Los personajes pertenecen a la saga crepúsculo.


Casa de hombres

Tres días habían pasado y los chicos se creían los reyes de la casa, pensaban que yo -la inocente y joven Isabella- nunca le devolvería sus incómodas e irritantes acciones ante mi persona.

Yo había acatado todas las normas sin ninguna objeción y ellos se las saltaban a la primera de cambio cogiendo la comida que yo compraba o hacía, vamos, por coger hasta cogían mi cepillo de dientes.

Las chicas que habían venido durante estos días me habían tratado como su asistente personal al igual que ellos.

Y realmente me tenían harta, cuando me quejaba a Jasper por todo lo que me hacían él solo respondía que solo era bromas sin importancia.
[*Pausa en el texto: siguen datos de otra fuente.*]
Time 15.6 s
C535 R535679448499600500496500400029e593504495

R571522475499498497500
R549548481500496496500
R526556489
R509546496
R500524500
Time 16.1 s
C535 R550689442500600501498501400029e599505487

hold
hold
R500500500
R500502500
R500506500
Pero que bien le venía a él que le prestase mi rebeca para su novia o que fuese a hacerle la compra.

Hoy por la mañana me disponía a ir a la lavandería para limpiar mi ropa, por lo que no fue ninguna sorpresa cuando me acoplaron cinco toneladas de ropa.
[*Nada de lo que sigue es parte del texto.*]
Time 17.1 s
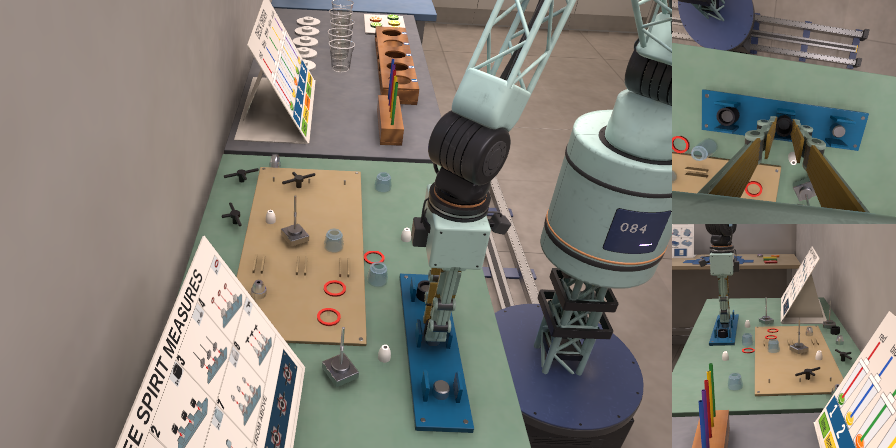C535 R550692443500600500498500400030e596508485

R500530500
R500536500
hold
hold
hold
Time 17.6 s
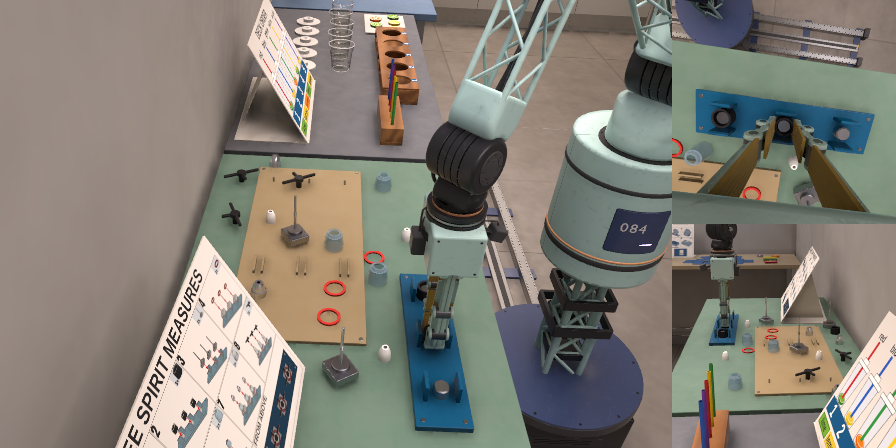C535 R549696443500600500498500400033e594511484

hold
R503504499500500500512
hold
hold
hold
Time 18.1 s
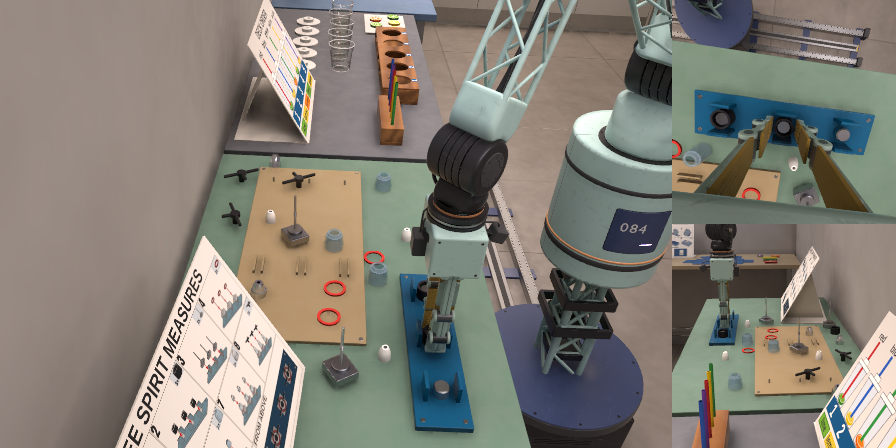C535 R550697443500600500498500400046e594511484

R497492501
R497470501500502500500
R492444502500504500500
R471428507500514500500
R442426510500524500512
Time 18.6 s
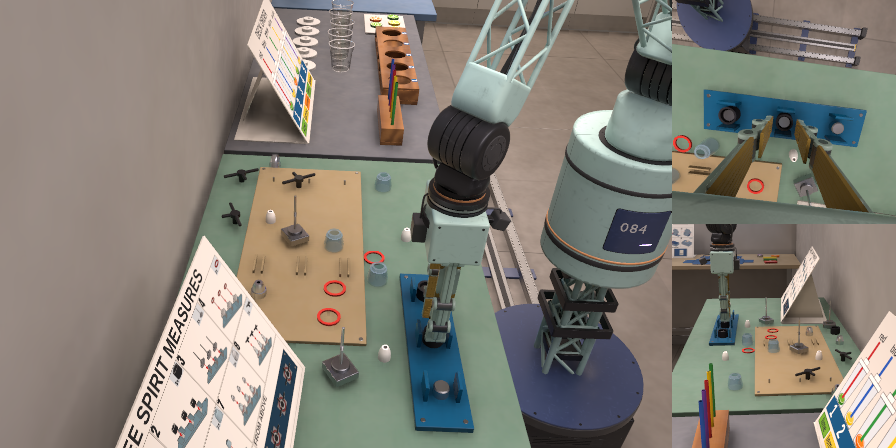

Por suerte la lavandería estaba cerca y no tendría que ir en autobús, cuando llegué solo había una chica esperando que acabara la lavadora.

Dividí la ropa entre ropa oscura y toda la blanca que me habían dado, y las metí en dos lavadoras diferentes para ir más rápido, me negaba a meter la mía, no fuese que con mi mala suerte alguna ropa interior apareciese entre la colada de los chicos y eso no podría nunca perdonármelo.
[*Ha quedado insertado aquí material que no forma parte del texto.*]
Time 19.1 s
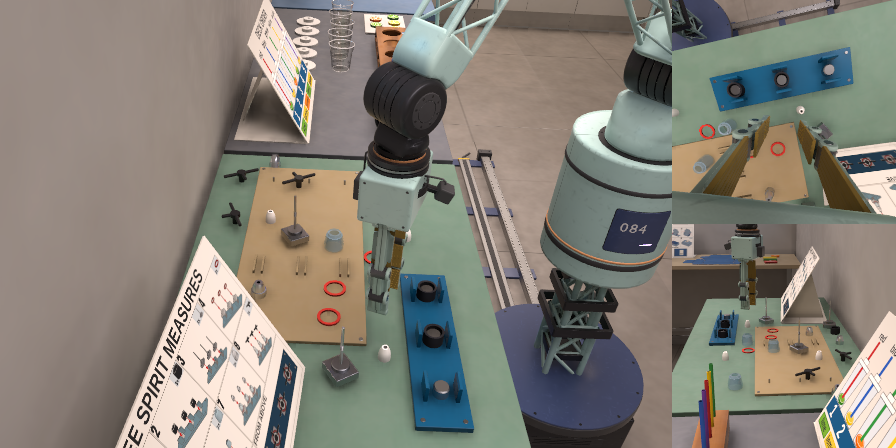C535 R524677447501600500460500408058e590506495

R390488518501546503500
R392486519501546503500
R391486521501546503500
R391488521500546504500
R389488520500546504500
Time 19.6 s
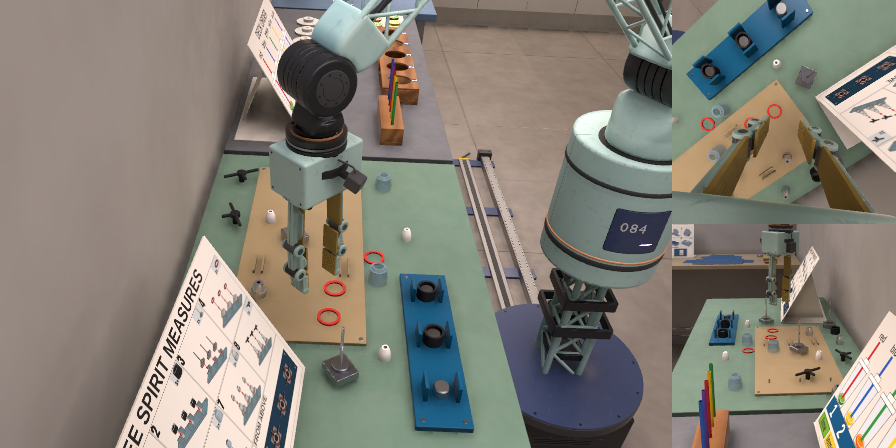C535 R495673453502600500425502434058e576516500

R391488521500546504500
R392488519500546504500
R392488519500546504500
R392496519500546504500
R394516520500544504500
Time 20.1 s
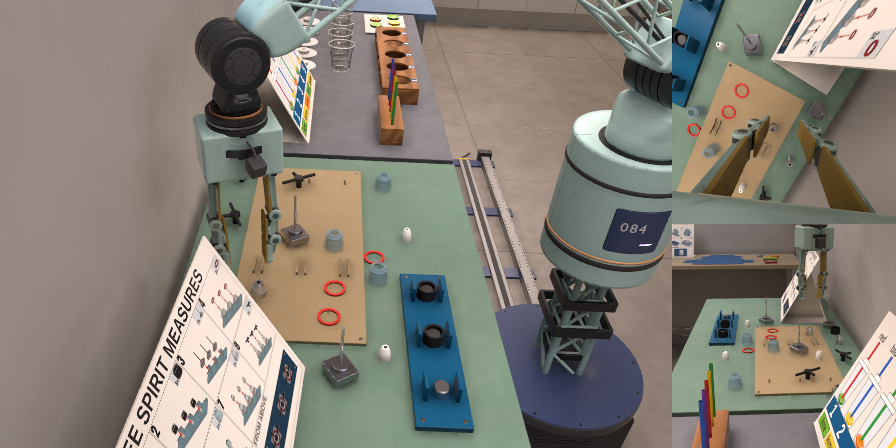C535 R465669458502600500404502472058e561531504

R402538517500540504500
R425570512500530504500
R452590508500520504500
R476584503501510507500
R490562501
-Parece que estás haciendo la colada para un regimiento- comentó la chica que había dejado la revista y me miraba curiosa.

-Creo que podríamos denominarlo así- comenté dividiendo mi ropa- aunque estos chicos no sobrevivirían en el ejército ni un día-

La chica se rió- Encantada soy Alice- dijo ofreciéndome su mano para estrecharla.

-Igualmente yo soy Bella- le contesté.

-Nunca antes te había visto en la lavandería ¿Eres nueva?- preguntó Alice.

- Me mudé tan solo hace una semana- le expliqué- ¿Y tú hace mucho que vives aquí?-

-No que va- negó con la cabezas- estoy compartiendo una casa con algunas personas, amigos de amigos ya sabes- contestó.

El pitido de su lavadora nos alertó de que ya había terminado. Se despidió de mi con dos besos.

Le sonreí esperando encontrármela alguna vez más, aunque con lo grande que era la universidad las posibilidades eran muy escasas.

Puse mi ropa en las lavadoras que había dejado libres y esperé mirando una revista a que terminasen.

El pitido de las lavadoras de los chicos sonó, rápidamente abrí la de oscuro para luego sacar la otra colada de colores claros.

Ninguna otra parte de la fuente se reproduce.